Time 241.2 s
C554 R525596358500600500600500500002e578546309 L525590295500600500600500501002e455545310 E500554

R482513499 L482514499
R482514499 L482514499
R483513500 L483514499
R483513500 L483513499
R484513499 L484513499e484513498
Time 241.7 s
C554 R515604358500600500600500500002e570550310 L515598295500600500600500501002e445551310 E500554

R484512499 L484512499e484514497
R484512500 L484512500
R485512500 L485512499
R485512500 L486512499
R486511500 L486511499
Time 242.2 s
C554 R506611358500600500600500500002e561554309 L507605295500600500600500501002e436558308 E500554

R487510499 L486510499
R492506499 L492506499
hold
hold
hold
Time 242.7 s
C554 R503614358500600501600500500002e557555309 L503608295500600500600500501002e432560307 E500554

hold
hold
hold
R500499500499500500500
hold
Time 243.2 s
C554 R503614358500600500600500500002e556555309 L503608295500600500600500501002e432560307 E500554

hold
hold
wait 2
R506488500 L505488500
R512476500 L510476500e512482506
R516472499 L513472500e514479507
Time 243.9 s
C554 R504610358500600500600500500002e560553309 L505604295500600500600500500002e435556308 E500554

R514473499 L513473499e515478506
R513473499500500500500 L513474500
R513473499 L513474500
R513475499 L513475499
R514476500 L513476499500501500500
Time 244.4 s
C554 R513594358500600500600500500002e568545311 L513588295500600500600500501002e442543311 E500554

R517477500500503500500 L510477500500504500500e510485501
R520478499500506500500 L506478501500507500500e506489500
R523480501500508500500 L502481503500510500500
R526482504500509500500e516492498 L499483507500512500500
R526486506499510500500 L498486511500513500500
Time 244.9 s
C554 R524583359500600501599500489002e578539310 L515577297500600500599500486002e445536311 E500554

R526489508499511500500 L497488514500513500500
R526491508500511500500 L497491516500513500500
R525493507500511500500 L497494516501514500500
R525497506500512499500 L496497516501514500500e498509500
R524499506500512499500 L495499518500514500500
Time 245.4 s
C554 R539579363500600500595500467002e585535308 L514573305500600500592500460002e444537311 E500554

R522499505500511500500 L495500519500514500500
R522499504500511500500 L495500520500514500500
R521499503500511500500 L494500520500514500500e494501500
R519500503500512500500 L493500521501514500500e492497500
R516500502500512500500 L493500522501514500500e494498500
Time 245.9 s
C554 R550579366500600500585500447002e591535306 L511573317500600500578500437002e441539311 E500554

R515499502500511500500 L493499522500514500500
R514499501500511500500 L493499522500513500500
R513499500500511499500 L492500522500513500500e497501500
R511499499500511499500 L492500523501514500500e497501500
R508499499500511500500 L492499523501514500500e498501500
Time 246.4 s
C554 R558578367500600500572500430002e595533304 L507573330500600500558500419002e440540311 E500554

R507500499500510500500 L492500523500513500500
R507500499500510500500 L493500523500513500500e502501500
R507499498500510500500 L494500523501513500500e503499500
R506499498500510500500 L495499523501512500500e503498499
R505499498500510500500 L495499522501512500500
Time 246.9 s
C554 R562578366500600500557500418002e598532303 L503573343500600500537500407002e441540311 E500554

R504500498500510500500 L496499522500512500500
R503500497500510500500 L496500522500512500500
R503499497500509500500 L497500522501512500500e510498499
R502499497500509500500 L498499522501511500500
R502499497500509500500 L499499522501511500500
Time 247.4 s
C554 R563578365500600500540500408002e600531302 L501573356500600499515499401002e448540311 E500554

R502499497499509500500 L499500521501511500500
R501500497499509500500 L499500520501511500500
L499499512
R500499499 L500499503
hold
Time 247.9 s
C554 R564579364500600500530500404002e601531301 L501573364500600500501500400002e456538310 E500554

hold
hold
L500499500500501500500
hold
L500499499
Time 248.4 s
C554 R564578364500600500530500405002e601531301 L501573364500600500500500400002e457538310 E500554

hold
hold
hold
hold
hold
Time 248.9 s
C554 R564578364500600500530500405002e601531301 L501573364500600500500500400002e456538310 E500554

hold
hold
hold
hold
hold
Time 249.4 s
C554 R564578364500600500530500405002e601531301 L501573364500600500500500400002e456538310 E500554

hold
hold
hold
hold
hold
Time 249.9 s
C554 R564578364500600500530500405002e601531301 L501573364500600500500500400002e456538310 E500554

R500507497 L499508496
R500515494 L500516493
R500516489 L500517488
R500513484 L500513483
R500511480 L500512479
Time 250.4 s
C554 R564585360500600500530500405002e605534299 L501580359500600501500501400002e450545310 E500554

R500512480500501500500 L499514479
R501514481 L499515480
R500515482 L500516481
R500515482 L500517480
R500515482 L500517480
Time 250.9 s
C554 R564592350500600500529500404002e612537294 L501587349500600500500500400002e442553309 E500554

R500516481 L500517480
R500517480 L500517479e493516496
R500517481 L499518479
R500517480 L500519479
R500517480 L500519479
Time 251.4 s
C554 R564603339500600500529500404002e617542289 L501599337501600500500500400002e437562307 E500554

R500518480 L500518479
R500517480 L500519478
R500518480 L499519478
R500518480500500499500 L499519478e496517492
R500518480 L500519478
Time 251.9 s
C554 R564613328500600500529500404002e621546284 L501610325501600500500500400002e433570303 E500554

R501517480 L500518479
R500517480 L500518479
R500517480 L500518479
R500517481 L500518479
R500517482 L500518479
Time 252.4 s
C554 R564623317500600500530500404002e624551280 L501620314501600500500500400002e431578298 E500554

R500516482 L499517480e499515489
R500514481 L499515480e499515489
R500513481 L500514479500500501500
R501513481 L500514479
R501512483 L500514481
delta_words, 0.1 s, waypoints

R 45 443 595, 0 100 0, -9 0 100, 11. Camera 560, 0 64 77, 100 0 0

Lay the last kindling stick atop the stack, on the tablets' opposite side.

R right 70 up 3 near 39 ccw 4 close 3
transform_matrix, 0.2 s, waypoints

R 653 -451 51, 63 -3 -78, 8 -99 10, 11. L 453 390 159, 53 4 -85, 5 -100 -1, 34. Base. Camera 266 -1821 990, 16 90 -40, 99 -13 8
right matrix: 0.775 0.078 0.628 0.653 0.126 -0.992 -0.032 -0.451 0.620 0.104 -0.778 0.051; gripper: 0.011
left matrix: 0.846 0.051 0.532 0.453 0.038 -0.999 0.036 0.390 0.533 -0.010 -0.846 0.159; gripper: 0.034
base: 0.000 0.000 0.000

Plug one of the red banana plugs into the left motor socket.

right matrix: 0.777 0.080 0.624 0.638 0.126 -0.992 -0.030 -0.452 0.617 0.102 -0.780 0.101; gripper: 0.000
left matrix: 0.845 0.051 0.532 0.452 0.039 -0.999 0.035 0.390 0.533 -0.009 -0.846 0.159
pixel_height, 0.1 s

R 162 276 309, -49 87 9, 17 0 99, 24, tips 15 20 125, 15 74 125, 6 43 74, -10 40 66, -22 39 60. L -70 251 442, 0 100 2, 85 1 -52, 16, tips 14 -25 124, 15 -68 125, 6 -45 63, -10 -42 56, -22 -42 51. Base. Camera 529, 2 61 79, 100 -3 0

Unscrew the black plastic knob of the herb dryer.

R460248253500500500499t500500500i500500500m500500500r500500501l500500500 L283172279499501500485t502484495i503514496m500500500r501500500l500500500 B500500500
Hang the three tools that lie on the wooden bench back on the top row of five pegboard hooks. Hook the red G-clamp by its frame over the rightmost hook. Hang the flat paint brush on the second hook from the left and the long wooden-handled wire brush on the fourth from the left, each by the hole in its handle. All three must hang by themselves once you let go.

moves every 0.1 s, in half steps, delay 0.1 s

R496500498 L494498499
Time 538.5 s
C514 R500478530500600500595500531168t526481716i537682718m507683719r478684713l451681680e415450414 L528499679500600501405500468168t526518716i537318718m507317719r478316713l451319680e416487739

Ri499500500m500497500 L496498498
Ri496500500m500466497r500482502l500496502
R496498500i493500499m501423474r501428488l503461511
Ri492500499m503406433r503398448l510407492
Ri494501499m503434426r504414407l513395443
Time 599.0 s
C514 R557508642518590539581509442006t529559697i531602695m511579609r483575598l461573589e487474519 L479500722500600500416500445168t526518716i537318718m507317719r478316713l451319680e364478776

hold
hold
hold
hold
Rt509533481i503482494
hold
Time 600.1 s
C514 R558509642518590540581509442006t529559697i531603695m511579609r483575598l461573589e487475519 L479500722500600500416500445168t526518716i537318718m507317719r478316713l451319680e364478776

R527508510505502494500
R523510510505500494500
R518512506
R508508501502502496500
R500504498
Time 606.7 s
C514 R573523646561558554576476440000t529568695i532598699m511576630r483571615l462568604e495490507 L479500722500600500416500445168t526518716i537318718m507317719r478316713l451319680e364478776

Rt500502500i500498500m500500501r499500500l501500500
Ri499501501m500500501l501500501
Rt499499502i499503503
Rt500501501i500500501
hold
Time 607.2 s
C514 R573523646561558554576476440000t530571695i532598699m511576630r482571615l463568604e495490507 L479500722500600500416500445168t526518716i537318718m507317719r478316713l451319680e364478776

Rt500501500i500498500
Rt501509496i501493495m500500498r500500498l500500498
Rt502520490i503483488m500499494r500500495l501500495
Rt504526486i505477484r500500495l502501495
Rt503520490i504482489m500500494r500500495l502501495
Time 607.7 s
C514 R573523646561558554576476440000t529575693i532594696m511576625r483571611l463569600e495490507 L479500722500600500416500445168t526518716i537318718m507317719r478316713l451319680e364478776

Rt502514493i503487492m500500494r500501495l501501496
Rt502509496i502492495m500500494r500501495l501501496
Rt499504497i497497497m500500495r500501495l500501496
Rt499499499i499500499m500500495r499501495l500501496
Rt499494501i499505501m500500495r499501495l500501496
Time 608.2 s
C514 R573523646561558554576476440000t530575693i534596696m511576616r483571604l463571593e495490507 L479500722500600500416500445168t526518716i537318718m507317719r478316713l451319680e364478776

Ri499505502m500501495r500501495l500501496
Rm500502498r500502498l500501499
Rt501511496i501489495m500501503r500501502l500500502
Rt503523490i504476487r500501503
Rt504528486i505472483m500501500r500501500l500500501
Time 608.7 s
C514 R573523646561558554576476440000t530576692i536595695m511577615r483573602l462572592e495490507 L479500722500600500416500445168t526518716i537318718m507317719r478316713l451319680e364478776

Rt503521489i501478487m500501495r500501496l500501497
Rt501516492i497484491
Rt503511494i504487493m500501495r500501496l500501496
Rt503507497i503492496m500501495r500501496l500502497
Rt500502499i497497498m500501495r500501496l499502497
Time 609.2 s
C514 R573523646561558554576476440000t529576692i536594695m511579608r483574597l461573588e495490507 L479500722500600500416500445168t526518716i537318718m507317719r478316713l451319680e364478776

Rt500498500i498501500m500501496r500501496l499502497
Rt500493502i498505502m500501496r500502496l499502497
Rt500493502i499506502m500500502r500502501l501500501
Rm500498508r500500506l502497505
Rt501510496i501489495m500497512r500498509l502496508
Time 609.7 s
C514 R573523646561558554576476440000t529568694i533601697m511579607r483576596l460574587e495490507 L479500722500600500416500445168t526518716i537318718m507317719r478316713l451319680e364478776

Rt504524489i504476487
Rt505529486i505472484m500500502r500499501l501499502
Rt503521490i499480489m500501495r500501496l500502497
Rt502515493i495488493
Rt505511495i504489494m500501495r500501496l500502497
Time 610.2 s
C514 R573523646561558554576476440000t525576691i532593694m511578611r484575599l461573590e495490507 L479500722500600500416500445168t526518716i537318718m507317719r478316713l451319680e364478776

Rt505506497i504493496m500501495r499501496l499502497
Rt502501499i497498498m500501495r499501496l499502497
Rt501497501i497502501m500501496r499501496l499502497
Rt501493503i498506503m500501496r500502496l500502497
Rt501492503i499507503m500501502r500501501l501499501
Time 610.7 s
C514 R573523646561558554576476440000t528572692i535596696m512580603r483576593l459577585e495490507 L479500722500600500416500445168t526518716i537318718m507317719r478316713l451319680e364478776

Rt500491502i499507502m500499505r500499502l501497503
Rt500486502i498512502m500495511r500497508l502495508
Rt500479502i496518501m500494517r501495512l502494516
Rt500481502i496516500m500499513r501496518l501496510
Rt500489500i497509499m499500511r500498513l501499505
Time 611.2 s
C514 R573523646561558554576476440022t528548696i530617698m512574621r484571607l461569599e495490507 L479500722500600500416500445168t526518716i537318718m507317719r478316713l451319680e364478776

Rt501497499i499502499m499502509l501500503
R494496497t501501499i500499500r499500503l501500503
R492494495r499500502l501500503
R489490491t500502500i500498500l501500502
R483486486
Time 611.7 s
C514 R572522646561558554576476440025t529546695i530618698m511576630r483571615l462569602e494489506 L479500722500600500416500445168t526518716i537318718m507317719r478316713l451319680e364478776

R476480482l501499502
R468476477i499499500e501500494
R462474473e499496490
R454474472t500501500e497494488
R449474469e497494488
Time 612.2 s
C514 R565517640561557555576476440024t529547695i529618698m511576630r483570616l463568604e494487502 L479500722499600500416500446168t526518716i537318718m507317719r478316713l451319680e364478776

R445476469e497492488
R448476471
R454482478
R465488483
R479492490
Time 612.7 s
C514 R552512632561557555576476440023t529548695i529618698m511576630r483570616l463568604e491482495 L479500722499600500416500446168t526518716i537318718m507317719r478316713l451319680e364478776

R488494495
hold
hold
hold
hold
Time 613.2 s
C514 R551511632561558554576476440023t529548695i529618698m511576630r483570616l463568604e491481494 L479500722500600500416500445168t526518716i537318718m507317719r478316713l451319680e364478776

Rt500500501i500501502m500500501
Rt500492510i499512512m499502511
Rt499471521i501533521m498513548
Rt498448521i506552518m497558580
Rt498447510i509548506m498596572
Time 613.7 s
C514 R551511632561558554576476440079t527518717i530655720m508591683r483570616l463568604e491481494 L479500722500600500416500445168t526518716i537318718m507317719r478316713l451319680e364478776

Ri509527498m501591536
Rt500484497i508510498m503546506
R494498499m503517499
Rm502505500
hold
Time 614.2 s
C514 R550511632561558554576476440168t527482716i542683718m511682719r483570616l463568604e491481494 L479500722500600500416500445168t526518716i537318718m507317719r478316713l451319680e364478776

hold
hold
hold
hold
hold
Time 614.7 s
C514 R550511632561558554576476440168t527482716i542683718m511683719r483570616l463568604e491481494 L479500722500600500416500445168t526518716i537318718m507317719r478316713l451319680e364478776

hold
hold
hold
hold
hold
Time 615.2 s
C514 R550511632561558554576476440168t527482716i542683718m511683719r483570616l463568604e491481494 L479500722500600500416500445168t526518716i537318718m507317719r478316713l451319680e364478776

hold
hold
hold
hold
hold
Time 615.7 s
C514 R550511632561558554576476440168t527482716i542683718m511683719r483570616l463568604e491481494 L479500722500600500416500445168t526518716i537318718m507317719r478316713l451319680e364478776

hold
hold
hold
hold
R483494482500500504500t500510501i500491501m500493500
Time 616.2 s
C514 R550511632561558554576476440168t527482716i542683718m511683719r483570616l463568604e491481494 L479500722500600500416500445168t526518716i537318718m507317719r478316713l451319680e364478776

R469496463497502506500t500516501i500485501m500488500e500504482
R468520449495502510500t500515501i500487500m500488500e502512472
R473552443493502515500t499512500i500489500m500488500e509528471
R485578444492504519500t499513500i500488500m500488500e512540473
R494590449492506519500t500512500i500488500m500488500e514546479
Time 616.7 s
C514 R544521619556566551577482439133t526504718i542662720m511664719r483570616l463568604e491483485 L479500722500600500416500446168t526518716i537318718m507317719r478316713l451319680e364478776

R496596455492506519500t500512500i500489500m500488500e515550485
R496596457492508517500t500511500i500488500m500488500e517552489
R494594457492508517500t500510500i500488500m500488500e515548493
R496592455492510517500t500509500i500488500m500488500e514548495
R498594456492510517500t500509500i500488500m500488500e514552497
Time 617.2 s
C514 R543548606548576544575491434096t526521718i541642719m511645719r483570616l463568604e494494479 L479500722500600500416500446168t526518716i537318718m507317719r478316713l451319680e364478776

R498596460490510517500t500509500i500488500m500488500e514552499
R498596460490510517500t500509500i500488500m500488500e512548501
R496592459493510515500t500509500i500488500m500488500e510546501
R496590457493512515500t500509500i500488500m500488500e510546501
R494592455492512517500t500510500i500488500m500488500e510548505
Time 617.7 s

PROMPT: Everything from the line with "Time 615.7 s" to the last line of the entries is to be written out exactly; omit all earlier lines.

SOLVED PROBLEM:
Time 615.7 s
C514 R550511632561558554576476440168t527482716i542683718m511683719r483570616l463568604e491481494 L479500722500600500416500445168t526518716i537318718m507317719r478316713l451319680e364478776

hold
hold
hold
hold
R483494482500500504500t500510501i500491501m500493500
Time 616.2 s
C514 R550511632561558554576476440168t527482716i542683718m511683719r483570616l463568604e491481494 L479500722500600500416500445168t526518716i537318718m507317719r478316713l451319680e364478776

R469496463497502506500t500516501i500485501m500488500e500504482
R468520449495502510500t500515501i500487500m500488500e502512472
R473552443493502515500t499512500i500489500m500488500e509528471
R485578444492504519500t499513500i500488500m500488500e512540473
R494590449492506519500t500512500i500488500m500488500e514546479
Time 616.7 s
C514 R544521619556566551577482439133t526504718i542662720m511664719r483570616l463568604e491483485 L479500722500600500416500446168t526518716i537318718m507317719r478316713l451319680e364478776

R496596455492506519500t500512500i500489500m500488500e515550485
R496596457492508517500t500511500i500488500m500488500e517552489
R494594457492508517500t500510500i500488500m500488500e515548493
R496592455492510517500t500509500i500488500m500488500e514548495
R498594456492510517500t500509500i500488500m500488500e514552497
Time 617.2 s
C514 R543548606548576544575491434096t526521718i541642719m511645719r483570616l463568604e494494479 L479500722500600500416500446168t526518716i537318718m507317719r478316713l451319680e364478776

R498596460490510517500t500509500i500488500m500488500e514552499
R498596460490510517500t500509500i500488500m500488500e512548501
R496592459493510515500t500509500i500488500m500488500e510546501
R496590457493512515500t500509500i500488500m500488500e510546501
R494592455492512517500t500510500i500488500m500488500e510548505
Time 617.7 s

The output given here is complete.